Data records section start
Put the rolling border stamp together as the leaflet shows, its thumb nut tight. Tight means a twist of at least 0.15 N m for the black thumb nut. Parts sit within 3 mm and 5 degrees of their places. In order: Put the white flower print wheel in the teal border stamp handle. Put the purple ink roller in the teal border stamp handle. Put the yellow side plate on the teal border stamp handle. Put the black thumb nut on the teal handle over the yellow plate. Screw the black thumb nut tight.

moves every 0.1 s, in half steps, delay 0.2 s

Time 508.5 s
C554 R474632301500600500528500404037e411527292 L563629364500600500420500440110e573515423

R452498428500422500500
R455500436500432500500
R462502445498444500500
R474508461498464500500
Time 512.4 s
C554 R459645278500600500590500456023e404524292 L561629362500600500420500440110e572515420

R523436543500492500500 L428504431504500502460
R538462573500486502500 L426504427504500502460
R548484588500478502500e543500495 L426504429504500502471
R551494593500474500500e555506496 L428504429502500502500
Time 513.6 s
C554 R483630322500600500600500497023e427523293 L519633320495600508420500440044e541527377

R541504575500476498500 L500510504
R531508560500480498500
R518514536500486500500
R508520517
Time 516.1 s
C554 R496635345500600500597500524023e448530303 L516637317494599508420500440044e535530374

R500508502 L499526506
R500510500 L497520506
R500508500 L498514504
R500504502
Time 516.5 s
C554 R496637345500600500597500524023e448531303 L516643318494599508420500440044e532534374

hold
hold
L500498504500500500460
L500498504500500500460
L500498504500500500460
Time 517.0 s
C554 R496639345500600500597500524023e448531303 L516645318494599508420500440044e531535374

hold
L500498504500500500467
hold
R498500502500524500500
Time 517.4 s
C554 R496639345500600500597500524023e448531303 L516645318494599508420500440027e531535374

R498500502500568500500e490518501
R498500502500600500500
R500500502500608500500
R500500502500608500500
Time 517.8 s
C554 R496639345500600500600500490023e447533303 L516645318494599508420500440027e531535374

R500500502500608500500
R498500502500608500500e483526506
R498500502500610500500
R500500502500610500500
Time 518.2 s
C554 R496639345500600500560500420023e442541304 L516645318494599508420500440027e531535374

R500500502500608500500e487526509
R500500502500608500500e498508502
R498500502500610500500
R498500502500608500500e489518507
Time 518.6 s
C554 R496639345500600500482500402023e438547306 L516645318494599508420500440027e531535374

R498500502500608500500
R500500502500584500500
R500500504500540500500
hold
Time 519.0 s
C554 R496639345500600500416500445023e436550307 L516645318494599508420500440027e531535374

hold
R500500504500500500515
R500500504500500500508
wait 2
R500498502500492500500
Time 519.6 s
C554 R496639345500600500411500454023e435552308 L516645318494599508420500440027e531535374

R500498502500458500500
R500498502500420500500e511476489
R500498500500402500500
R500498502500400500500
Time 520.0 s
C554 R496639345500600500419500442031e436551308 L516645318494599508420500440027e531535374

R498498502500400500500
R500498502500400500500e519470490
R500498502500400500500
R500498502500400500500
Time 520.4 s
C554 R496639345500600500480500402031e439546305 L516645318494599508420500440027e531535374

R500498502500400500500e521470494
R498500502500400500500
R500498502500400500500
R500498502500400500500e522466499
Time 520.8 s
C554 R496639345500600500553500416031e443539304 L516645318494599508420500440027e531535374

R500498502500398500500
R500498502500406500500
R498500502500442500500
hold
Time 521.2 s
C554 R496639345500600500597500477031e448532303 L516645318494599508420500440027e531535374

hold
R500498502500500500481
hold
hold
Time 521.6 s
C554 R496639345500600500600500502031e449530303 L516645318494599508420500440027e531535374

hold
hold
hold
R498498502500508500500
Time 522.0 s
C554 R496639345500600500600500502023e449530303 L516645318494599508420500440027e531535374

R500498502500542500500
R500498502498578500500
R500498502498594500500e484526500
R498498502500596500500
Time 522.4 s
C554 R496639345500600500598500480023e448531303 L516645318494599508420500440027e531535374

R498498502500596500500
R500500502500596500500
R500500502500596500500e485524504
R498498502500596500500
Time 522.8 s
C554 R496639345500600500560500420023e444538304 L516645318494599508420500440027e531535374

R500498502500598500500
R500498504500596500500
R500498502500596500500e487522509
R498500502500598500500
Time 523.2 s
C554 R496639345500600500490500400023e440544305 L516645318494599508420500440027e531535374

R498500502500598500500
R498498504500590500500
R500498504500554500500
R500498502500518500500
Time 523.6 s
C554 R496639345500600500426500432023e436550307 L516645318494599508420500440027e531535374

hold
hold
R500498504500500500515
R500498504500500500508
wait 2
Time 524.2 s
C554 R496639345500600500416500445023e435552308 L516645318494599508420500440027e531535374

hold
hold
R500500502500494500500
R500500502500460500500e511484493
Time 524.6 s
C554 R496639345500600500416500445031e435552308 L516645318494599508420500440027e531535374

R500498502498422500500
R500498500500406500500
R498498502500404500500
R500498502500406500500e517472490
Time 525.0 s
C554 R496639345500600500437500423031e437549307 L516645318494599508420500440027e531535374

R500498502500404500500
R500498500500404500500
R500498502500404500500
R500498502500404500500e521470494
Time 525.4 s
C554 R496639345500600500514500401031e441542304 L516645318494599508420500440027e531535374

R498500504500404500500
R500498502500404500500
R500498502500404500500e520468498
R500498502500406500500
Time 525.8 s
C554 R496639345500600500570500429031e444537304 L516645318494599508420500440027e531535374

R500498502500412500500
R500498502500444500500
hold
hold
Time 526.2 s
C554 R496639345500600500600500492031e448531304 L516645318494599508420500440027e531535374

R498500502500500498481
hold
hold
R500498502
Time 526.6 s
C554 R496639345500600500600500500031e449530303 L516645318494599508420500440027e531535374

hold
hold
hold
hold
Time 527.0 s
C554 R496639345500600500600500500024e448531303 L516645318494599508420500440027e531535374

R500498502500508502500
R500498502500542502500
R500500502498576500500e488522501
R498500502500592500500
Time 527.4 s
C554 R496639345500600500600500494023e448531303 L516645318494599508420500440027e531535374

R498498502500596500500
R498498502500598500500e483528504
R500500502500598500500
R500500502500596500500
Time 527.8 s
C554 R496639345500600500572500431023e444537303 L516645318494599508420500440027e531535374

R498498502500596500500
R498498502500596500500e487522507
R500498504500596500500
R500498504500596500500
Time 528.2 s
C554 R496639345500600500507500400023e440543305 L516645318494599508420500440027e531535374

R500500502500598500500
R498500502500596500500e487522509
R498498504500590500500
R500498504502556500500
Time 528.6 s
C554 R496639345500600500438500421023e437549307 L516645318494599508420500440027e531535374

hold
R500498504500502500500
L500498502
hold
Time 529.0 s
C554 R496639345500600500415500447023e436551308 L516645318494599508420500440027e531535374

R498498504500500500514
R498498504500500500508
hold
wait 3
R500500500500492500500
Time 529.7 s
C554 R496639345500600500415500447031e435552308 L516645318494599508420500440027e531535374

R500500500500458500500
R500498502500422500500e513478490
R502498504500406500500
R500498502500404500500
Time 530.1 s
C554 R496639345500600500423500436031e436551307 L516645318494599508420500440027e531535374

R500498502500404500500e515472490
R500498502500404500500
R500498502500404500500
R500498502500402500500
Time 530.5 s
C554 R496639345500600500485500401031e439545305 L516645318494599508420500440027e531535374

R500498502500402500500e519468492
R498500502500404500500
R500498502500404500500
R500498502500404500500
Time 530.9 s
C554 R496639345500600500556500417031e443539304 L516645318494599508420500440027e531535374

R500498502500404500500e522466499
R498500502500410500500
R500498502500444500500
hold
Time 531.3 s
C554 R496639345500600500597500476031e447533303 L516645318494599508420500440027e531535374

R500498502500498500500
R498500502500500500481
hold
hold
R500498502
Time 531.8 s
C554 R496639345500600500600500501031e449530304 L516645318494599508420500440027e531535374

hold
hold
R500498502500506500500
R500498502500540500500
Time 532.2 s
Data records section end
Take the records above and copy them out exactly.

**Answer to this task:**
Put the rolling border stamp together as the leaflet shows, its thumb nut tight. Tight means a twist of at least 0.15 N m for the black thumb nut. Parts sit within 3 mm and 5 degrees of their places. In order: Put the white flower print wheel in the teal border stamp handle. Put the purple ink roller in the teal border stamp handle. Put the yellow side plate on the teal border stamp handle. Put the black thumb nut on the teal handle over the yellow plate. Screw the black thumb nut tight.

moves every 0.1 s, in half steps, delay 0.2 s

Time 508.5 s
C554 R474632301500600500528500404037e411527292 L563629364500600500420500440110e573515423

R452498428500422500500
R455500436500432500500
R462502445498444500500
R474508461498464500500
Time 512.4 s
C554 R459645278500600500590500456023e404524292 L561629362500600500420500440110e572515420

R523436543500492500500 L428504431504500502460
R538462573500486502500 L426504427504500502460
R548484588500478502500e543500495 L426504429504500502471
R551494593500474500500e555506496 L428504429502500502500
Time 513.6 s
C554 R483630322500600500600500497023e427523293 L519633320495600508420500440044e541527377

R541504575500476498500 L500510504
R531508560500480498500
R518514536500486500500
R508520517
Time 516.1 s
C554 R496635345500600500597500524023e448530303 L516637317494599508420500440044e535530374

R500508502 L499526506
R500510500 L497520506
R500508500 L498514504
R500504502
Time 516.5 s
C554 R496637345500600500597500524023e448531303 L516643318494599508420500440044e532534374

hold
hold
L500498504500500500460
L500498504500500500460
L500498504500500500460
Time 517.0 s
C554 R496639345500600500597500524023e448531303 L516645318494599508420500440044e531535374

hold
L500498504500500500467
hold
R498500502500524500500
Time 517.4 s
C554 R496639345500600500597500524023e448531303 L516645318494599508420500440027e531535374

R498500502500568500500e490518501
R498500502500600500500
R500500502500608500500
R500500502500608500500
Time 517.8 s
C554 R496639345500600500600500490023e447533303 L516645318494599508420500440027e531535374

R500500502500608500500
R498500502500608500500e483526506
R498500502500610500500
R500500502500610500500
Time 518.2 s
C554 R496639345500600500560500420023e442541304 L516645318494599508420500440027e531535374

R500500502500608500500e487526509
R500500502500608500500e498508502
R498500502500610500500
R498500502500608500500e489518507
Time 518.6 s
C554 R496639345500600500482500402023e438547306 L516645318494599508420500440027e531535374

R498500502500608500500
R500500502500584500500
R500500504500540500500
hold
Time 519.0 s
C554 R496639345500600500416500445023e436550307 L516645318494599508420500440027e531535374

hold
R500500504500500500515
R500500504500500500508
wait 2
R500498502500492500500
Time 519.6 s
C554 R496639345500600500411500454023e435552308 L516645318494599508420500440027e531535374

R500498502500458500500
R500498502500420500500e511476489
R500498500500402500500
R500498502500400500500
Time 520.0 s
C554 R496639345500600500419500442031e436551308 L516645318494599508420500440027e531535374

R498498502500400500500
R500498502500400500500e519470490
R500498502500400500500
R500498502500400500500
Time 520.4 s
C554 R496639345500600500480500402031e439546305 L516645318494599508420500440027e531535374

R500498502500400500500e521470494
R498500502500400500500
R500498502500400500500
R500498502500400500500e522466499
Time 520.8 s
C554 R496639345500600500553500416031e443539304 L516645318494599508420500440027e531535374

R500498502500398500500
R500498502500406500500
R498500502500442500500
hold
Time 521.2 s
C554 R496639345500600500597500477031e448532303 L516645318494599508420500440027e531535374

hold
R500498502500500500481
hold
hold
Time 521.6 s
C554 R496639345500600500600500502031e449530303 L516645318494599508420500440027e531535374

hold
hold
hold
R498498502500508500500
Time 522.0 s
C554 R496639345500600500600500502023e449530303 L516645318494599508420500440027e531535374

R500498502500542500500
R500498502498578500500
R500498502498594500500e484526500
R498498502500596500500
Time 522.4 s
C554 R496639345500600500598500480023e448531303 L516645318494599508420500440027e531535374

R498498502500596500500
R500500502500596500500
R500500502500596500500e485524504
R498498502500596500500
Time 522.8 s
C554 R496639345500600500560500420023e444538304 L516645318494599508420500440027e531535374

R500498502500598500500
R500498504500596500500
R500498502500596500500e487522509
R498500502500598500500
Time 523.2 s
C554 R496639345500600500490500400023e440544305 L516645318494599508420500440027e531535374

R498500502500598500500
R498498504500590500500
R500498504500554500500
R500498502500518500500
Time 523.6 s
C554 R496639345500600500426500432023e436550307 L516645318494599508420500440027e531535374

hold
hold
R500498504500500500515
R500498504500500500508
wait 2
Time 524.2 s
C554 R496639345500600500416500445023e435552308 L516645318494599508420500440027e531535374

hold
hold
R500500502500494500500
R500500502500460500500e511484493
Time 524.6 s
C554 R496639345500600500416500445031e435552308 L516645318494599508420500440027e531535374

R500498502498422500500
R500498500500406500500
R498498502500404500500
R500498502500406500500e517472490
Time 525.0 s
C554 R496639345500600500437500423031e437549307 L516645318494599508420500440027e531535374

R500498502500404500500
R500498500500404500500
R500498502500404500500
R500498502500404500500e521470494
Time 525.4 s
C554 R496639345500600500514500401031e441542304 L516645318494599508420500440027e531535374

R498500504500404500500
R500498502500404500500
R500498502500404500500e520468498
R500498502500406500500
Time 525.8 s
C554 R496639345500600500570500429031e444537304 L516645318494599508420500440027e531535374

R500498502500412500500
R500498502500444500500
hold
hold
Time 526.2 s
C554 R496639345500600500600500492031e448531304 L516645318494599508420500440027e531535374

R498500502500500498481
hold
hold
R500498502
Time 526.6 s
C554 R496639345500600500600500500031e449530303 L516645318494599508420500440027e531535374

hold
hold
hold
hold
Time 527.0 s
C554 R496639345500600500600500500024e448531303 L516645318494599508420500440027e531535374

R500498502500508502500
R500498502500542502500
R500500502498576500500e488522501
R498500502500592500500
Time 527.4 s
C554 R496639345500600500600500494023e448531303 L516645318494599508420500440027e531535374

R498498502500596500500
R498498502500598500500e483528504
R500500502500598500500
R500500502500596500500
Time 527.8 s
C554 R496639345500600500572500431023e444537303 L516645318494599508420500440027e531535374

R498498502500596500500
R498498502500596500500e487522507
R500498504500596500500
R500498504500596500500
Time 528.2 s
C554 R496639345500600500507500400023e440543305 L516645318494599508420500440027e531535374

R500500502500598500500
R498500502500596500500e487522509
R498498504500590500500
R500498504502556500500
Time 528.6 s
C554 R496639345500600500438500421023e437549307 L516645318494599508420500440027e531535374

hold
R500498504500502500500
L500498502
hold
Time 529.0 s
C554 R496639345500600500415500447023e436551308 L516645318494599508420500440027e531535374

R498498504500500500514
R498498504500500500508
hold
wait 3
R500500500500492500500
Time 529.7 s
C554 R496639345500600500415500447031e435552308 L516645318494599508420500440027e531535374

R500500500500458500500
R500498502500422500500e513478490
R502498504500406500500
R500498502500404500500
Time 530.1 s
C554 R496639345500600500423500436031e436551307 L516645318494599508420500440027e531535374

R500498502500404500500e515472490
R500498502500404500500
R500498502500404500500
R500498502500402500500
Time 530.5 s
C554 R496639345500600500485500401031e439545305 L516645318494599508420500440027e531535374

R500498502500402500500e519468492
R498500502500404500500
R500498502500404500500
R500498502500404500500
Time 530.9 s
C554 R496639345500600500556500417031e443539304 L516645318494599508420500440027e531535374

R500498502500404500500e522466499
R498500502500410500500
R500498502500444500500
hold
Time 531.3 s
C554 R496639345500600500597500476031e447533303 L516645318494599508420500440027e531535374

R500498502500498500500
R498500502500500500481
hold
hold
R500498502
Time 531.8 s
C554 R496639345500600500600500501031e449530304 L516645318494599508420500440027e531535374

hold
hold
R500498502500506500500
R500498502500540500500
Time 532.2 s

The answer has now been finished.